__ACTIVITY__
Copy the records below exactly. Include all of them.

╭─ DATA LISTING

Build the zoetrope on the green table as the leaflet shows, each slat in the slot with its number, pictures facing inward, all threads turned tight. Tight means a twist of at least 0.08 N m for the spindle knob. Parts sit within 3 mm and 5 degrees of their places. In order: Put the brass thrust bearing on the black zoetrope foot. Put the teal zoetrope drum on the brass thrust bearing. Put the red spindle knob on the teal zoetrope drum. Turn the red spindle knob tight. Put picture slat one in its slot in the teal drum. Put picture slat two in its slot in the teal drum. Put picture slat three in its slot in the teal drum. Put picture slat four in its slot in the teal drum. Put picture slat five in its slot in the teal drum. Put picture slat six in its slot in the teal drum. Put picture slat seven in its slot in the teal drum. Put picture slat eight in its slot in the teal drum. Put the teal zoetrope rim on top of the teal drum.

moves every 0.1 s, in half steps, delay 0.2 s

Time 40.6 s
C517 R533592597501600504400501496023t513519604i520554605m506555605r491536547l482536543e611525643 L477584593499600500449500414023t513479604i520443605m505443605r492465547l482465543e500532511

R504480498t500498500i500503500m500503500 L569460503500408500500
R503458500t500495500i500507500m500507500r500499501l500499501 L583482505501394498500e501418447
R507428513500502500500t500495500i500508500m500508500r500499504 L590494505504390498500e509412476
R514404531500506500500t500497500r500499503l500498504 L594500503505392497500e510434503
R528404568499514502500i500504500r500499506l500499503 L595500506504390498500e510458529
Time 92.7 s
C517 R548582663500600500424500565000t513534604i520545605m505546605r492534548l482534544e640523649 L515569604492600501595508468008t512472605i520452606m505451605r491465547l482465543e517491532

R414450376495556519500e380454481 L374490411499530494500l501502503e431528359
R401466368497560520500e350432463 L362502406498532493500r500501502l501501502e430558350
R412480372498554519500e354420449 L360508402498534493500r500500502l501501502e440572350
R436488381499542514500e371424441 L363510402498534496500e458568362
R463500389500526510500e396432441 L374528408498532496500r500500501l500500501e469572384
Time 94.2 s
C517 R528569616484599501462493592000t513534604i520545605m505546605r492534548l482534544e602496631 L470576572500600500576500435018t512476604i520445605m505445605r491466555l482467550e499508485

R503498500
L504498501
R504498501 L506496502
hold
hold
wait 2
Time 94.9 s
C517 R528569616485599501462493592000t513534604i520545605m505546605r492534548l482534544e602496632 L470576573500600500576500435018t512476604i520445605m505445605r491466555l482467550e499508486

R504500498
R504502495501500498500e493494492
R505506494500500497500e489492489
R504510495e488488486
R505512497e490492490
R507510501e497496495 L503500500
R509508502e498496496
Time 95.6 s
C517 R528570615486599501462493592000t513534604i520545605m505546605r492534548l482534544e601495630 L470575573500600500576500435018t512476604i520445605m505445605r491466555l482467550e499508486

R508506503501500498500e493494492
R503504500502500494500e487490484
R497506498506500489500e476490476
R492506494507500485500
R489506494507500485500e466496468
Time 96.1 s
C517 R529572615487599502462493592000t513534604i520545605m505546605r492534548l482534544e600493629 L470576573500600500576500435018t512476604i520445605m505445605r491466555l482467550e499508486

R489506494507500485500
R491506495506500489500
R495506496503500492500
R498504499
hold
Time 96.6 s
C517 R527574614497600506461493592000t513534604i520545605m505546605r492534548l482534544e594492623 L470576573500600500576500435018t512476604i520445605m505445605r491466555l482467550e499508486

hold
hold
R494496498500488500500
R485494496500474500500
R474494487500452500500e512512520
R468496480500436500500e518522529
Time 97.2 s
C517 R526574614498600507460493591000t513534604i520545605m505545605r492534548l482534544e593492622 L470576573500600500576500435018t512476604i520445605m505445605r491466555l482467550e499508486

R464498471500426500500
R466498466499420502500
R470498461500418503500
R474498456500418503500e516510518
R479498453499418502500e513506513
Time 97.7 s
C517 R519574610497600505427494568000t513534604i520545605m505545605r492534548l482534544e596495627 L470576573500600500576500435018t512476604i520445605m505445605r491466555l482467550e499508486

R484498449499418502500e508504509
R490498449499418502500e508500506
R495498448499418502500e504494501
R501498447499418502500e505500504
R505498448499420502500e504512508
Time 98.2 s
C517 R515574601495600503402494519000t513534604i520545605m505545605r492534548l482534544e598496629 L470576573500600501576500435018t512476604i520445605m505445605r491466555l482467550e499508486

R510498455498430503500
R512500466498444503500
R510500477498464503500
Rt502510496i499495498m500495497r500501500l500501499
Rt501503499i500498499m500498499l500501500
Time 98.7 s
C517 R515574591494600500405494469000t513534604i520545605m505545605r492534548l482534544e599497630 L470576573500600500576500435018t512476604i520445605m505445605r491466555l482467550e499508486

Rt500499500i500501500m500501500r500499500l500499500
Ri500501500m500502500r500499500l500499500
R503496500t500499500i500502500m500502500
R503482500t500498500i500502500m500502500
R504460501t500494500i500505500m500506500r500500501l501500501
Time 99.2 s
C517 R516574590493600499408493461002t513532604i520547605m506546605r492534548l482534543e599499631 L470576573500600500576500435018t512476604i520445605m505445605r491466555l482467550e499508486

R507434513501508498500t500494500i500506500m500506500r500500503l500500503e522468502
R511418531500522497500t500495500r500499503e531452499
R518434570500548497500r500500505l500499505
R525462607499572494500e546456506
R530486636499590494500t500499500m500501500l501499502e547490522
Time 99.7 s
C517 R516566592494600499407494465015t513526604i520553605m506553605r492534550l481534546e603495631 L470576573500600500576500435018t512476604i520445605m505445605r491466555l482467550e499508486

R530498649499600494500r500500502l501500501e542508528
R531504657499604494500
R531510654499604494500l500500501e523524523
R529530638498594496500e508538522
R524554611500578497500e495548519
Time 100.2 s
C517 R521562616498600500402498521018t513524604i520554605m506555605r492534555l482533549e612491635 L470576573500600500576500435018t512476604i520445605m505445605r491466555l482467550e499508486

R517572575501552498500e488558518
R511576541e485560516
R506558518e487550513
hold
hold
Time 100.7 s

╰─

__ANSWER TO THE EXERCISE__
Build the zoetrope on the green table as the leaflet shows, each slat in the slot with its number, pictures facing inward, all threads turned tight. Tight means a twist of at least 0.08 N m for the spindle knob. Parts sit within 3 mm and 5 degrees of their places. In order: Put the brass thrust bearing on the black zoetrope foot. Put the teal zoetrope drum on the brass thrust bearing. Put the red spindle knob on the teal zoetrope drum. Turn the red spindle knob tight. Put picture slat one in its slot in the teal drum. Put picture slat two in its slot in the teal drum. Put picture slat three in its slot in the teal drum. Put picture slat four in its slot in the teal drum. Put picture slat five in its slot in the teal drum. Put picture slat six in its slot in the teal drum. Put picture slat seven in its slot in the teal drum. Put picture slat eight in its slot in the teal drum. Put the teal zoetrope rim on top of the teal drum.

moves every 0.1 s, in half steps, delay 0.2 s

Time 40.6 s
C517 R533592597501600504400501496023t513519604i520554605m506555605r491536547l482536543e611525643 L477584593499600500449500414023t513479604i520443605m505443605r492465547l482465543e500532511

R504480498t500498500i500503500m500503500 L569460503500408500500
R503458500t500495500i500507500m500507500r500499501l500499501 L583482505501394498500e501418447
R507428513500502500500t500495500i500508500m500508500r500499504 L590494505504390498500e509412476
R514404531500506500500t500497500r500499503l500498504 L594500503505392497500e510434503
R528404568499514502500i500504500r500499506l500499503 L595500506504390498500e510458529
Time 92.7 s
C517 R548582663500600500424500565000t513534604i520545605m505546605r492534548l482534544e640523649 L515569604492600501595508468008t512472605i520452606m505451605r491465547l482465543e517491532

R414450376495556519500e380454481 L374490411499530494500l501502503e431528359
R401466368497560520500e350432463 L362502406498532493500r500501502l501501502e430558350
R412480372498554519500e354420449 L360508402498534493500r500500502l501501502e440572350
R436488381499542514500e371424441 L363510402498534496500e458568362
R463500389500526510500e396432441 L374528408498532496500r500500501l500500501e469572384
Time 94.2 s
C517 R528569616484599501462493592000t513534604i520545605m505546605r492534548l482534544e602496631 L470576572500600500576500435018t512476604i520445605m505445605r491466555l482467550e499508485

R503498500
L504498501
R504498501 L506496502
hold
hold
wait 2
Time 94.9 s
C517 R528569616485599501462493592000t513534604i520545605m505546605r492534548l482534544e602496632 L470576573500600500576500435018t512476604i520445605m505445605r491466555l482467550e499508486

R504500498
R504502495501500498500e493494492
R505506494500500497500e489492489
R504510495e488488486
R505512497e490492490
R507510501e497496495 L503500500
R509508502e498496496
Time 95.6 s
C517 R528570615486599501462493592000t513534604i520545605m505546605r492534548l482534544e601495630 L470575573500600500576500435018t512476604i520445605m505445605r491466555l482467550e499508486

R508506503501500498500e493494492
R503504500502500494500e487490484
R497506498506500489500e476490476
R492506494507500485500
R489506494507500485500e466496468
Time 96.1 s
C517 R529572615487599502462493592000t513534604i520545605m505546605r492534548l482534544e600493629 L470576573500600500576500435018t512476604i520445605m505445605r491466555l482467550e499508486

R489506494507500485500
R491506495506500489500
R495506496503500492500
R498504499
hold
Time 96.6 s
C517 R527574614497600506461493592000t513534604i520545605m505546605r492534548l482534544e594492623 L470576573500600500576500435018t512476604i520445605m505445605r491466555l482467550e499508486

hold
hold
R494496498500488500500
R485494496500474500500
R474494487500452500500e512512520
R468496480500436500500e518522529
Time 97.2 s
C517 R526574614498600507460493591000t513534604i520545605m505545605r492534548l482534544e593492622 L470576573500600500576500435018t512476604i520445605m505445605r491466555l482467550e499508486

R464498471500426500500
R466498466499420502500
R470498461500418503500
R474498456500418503500e516510518
R479498453499418502500e513506513
Time 97.7 s
C517 R519574610497600505427494568000t513534604i520545605m505545605r492534548l482534544e596495627 L470576573500600500576500435018t512476604i520445605m505445605r491466555l482467550e499508486

R484498449499418502500e508504509
R490498449499418502500e508500506
R495498448499418502500e504494501
R501498447499418502500e505500504
R505498448499420502500e504512508
Time 98.2 s
C517 R515574601495600503402494519000t513534604i520545605m505545605r492534548l482534544e598496629 L470576573500600501576500435018t512476604i520445605m505445605r491466555l482467550e499508486

R510498455498430503500
R512500466498444503500
R510500477498464503500
Rt502510496i499495498m500495497r500501500l500501499
Rt501503499i500498499m500498499l500501500
Time 98.7 s
C517 R515574591494600500405494469000t513534604i520545605m505545605r492534548l482534544e599497630 L470576573500600500576500435018t512476604i520445605m505445605r491466555l482467550e499508486

Rt500499500i500501500m500501500r500499500l500499500
Ri500501500m500502500r500499500l500499500
R503496500t500499500i500502500m500502500
R503482500t500498500i500502500m500502500
R504460501t500494500i500505500m500506500r500500501l501500501
Time 99.2 s
C517 R516574590493600499408493461002t513532604i520547605m506546605r492534548l482534543e599499631 L470576573500600500576500435018t512476604i520445605m505445605r491466555l482467550e499508486

R507434513501508498500t500494500i500506500m500506500r500500503l500500503e522468502
R511418531500522497500t500495500r500499503e531452499
R518434570500548497500r500500505l500499505
R525462607499572494500e546456506
R530486636499590494500t500499500m500501500l501499502e547490522
Time 99.7 s
C517 R516566592494600499407494465015t513526604i520553605m506553605r492534550l481534546e603495631 L470576573500600500576500435018t512476604i520445605m505445605r491466555l482467550e499508486

R530498649499600494500r500500502l501500501e542508528
R531504657499604494500
R531510654499604494500l500500501e523524523
R529530638498594496500e508538522
R524554611500578497500e495548519
Time 100.2 s
C517 R521562616498600500402498521018t513524604i520554605m506555605r492534555l482533549e612491635 L470576573500600500576500435018t512476604i520445605m505445605r491466555l482467550e499508486

R517572575501552498500e488558518
R511576541e485560516
R506558518e487550513
hold
hold
Time 100.7 s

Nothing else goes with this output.